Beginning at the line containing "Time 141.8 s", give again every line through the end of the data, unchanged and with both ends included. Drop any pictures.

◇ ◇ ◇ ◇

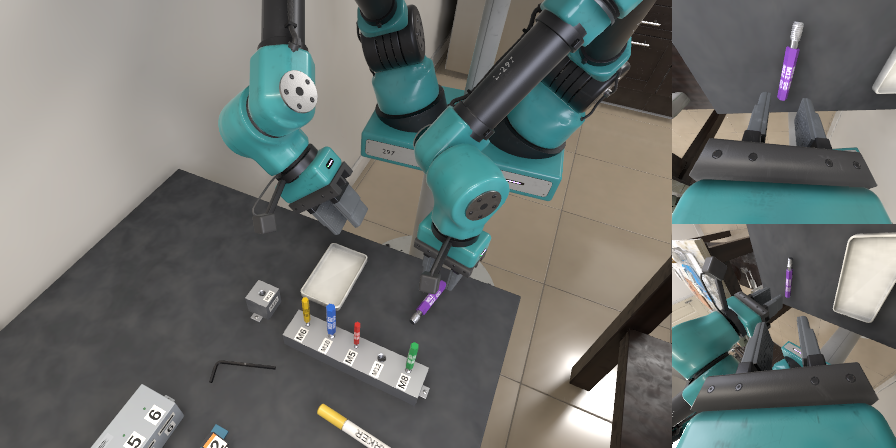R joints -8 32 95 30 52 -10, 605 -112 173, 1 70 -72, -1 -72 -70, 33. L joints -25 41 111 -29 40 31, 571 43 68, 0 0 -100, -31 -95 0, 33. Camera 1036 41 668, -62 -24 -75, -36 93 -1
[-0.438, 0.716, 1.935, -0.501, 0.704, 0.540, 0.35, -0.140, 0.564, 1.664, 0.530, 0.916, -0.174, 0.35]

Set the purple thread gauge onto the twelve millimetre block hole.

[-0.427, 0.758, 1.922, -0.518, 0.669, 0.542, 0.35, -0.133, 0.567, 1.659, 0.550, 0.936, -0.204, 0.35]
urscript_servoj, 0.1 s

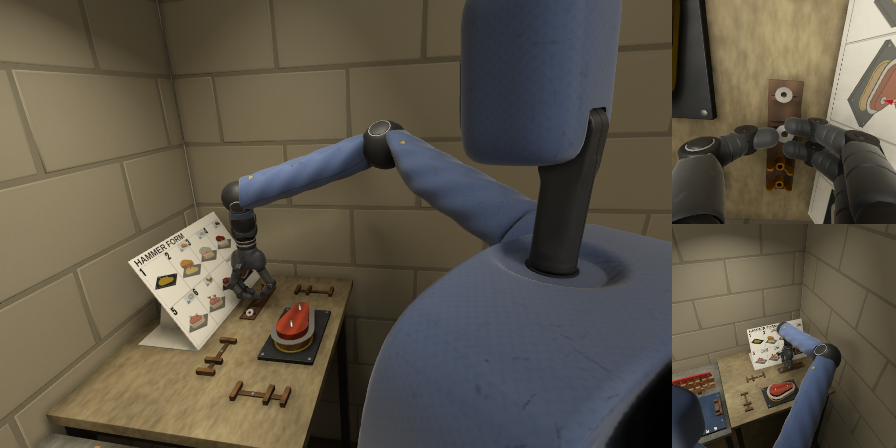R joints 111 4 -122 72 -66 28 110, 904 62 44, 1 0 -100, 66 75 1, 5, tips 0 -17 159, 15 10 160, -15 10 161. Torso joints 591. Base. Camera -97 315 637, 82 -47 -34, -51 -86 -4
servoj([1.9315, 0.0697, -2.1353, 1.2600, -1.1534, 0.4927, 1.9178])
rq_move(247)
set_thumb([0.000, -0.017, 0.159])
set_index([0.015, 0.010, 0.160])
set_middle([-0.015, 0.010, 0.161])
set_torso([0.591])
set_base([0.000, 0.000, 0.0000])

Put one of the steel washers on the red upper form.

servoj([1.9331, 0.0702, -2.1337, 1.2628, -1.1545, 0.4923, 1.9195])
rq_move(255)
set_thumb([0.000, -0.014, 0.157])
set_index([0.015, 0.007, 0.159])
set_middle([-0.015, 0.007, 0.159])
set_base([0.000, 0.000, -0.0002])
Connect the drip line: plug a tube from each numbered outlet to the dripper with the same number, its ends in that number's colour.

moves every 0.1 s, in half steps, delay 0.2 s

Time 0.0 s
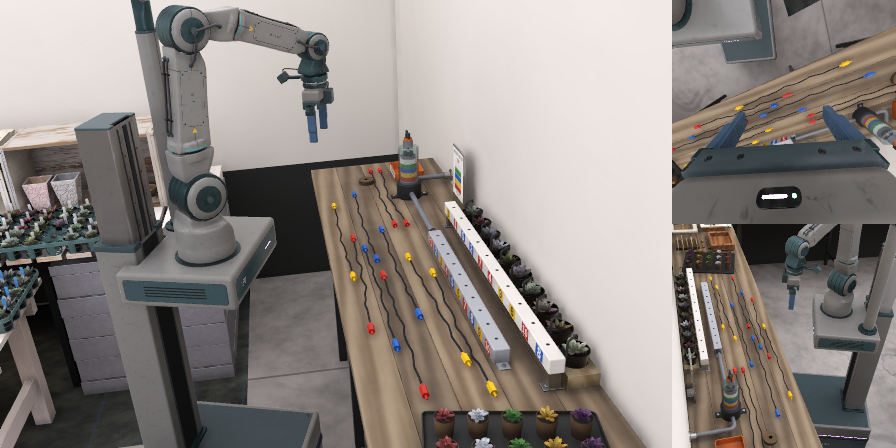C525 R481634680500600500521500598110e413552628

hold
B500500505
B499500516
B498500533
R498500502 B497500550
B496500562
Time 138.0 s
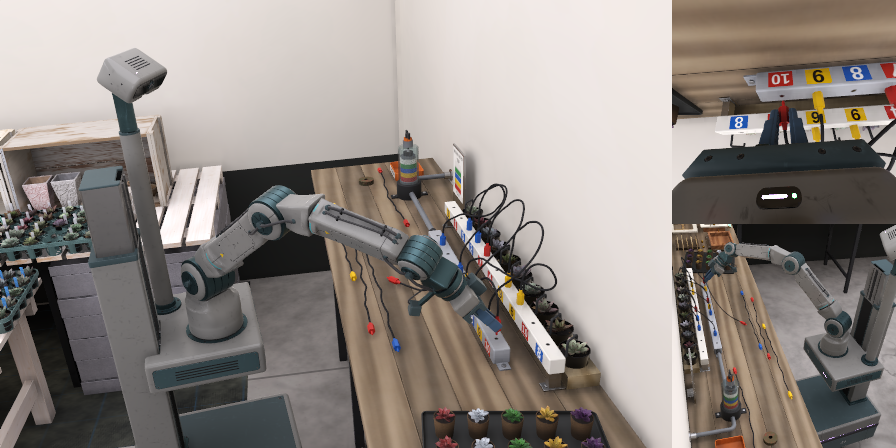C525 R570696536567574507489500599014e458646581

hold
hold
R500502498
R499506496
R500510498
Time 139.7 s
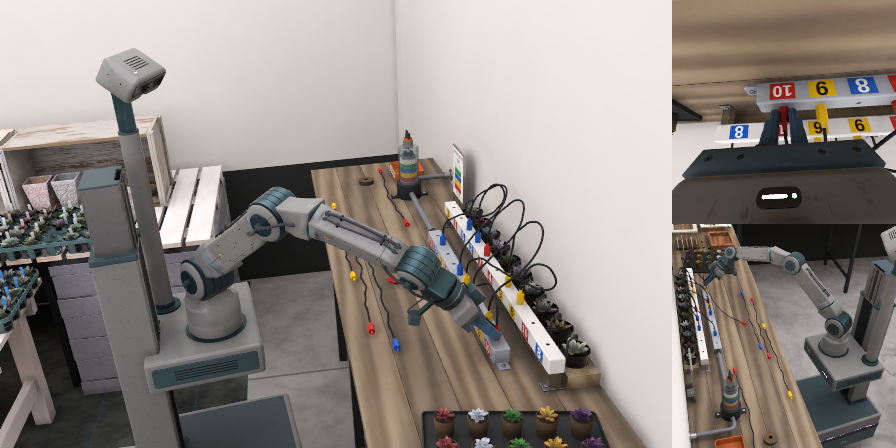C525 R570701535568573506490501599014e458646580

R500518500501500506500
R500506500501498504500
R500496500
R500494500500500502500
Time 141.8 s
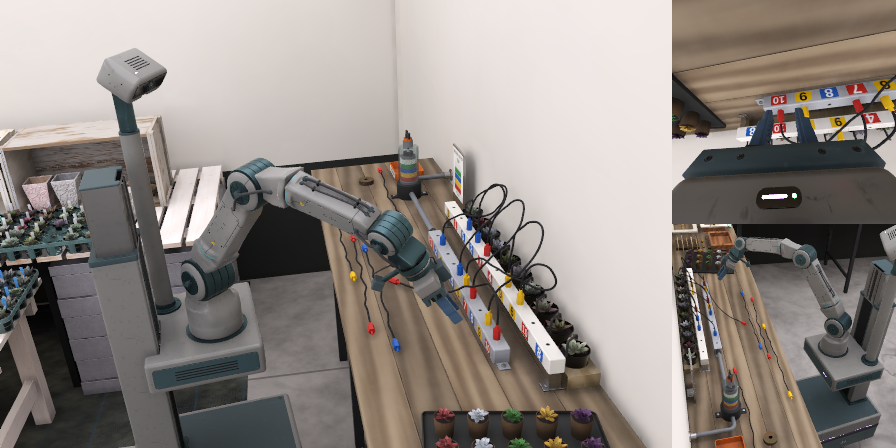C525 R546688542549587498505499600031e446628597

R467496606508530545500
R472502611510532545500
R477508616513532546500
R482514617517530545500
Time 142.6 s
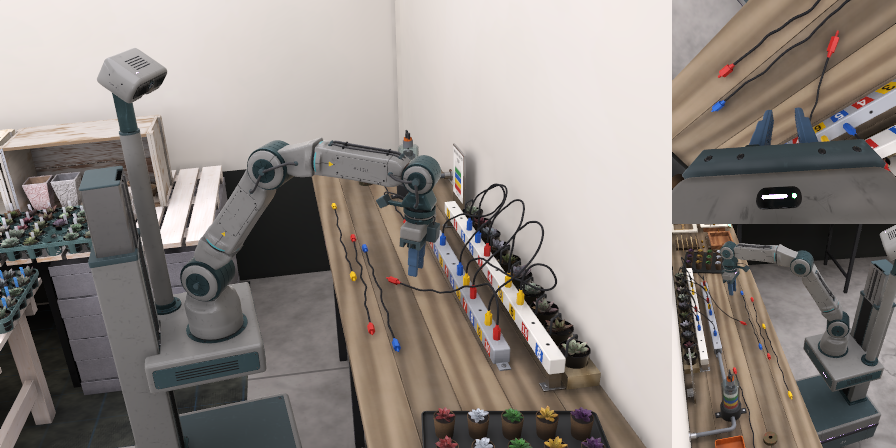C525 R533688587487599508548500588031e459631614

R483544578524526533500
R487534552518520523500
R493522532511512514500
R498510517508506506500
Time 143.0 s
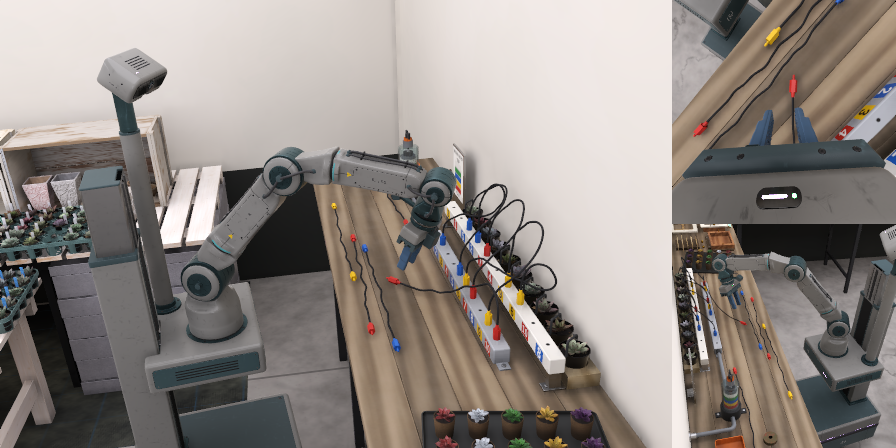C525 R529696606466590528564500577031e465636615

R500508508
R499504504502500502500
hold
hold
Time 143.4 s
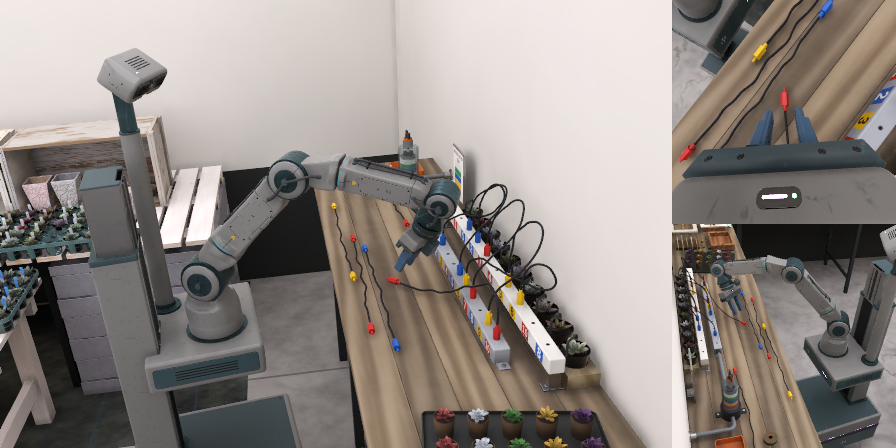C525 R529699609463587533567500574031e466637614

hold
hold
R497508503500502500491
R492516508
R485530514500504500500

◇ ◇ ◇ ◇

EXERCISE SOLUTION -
Time 141.8 s
C525 R546688542549587498505499600031e446628597

R467496606508530545500
R472502611510532545500
R477508616513532546500
R482514617517530545500
Time 142.6 s
C525 R533688587487599508548500588031e459631614

R483544578524526533500
R487534552518520523500
R493522532511512514500
R498510517508506506500
Time 143.0 s
C525 R529696606466590528564500577031e465636615

R500508508
R499504504502500502500
hold
hold
Time 143.4 s
C525 R529699609463587533567500574031e466637614

hold
hold
R497508503500502500491
R492516508
R485530514500504500500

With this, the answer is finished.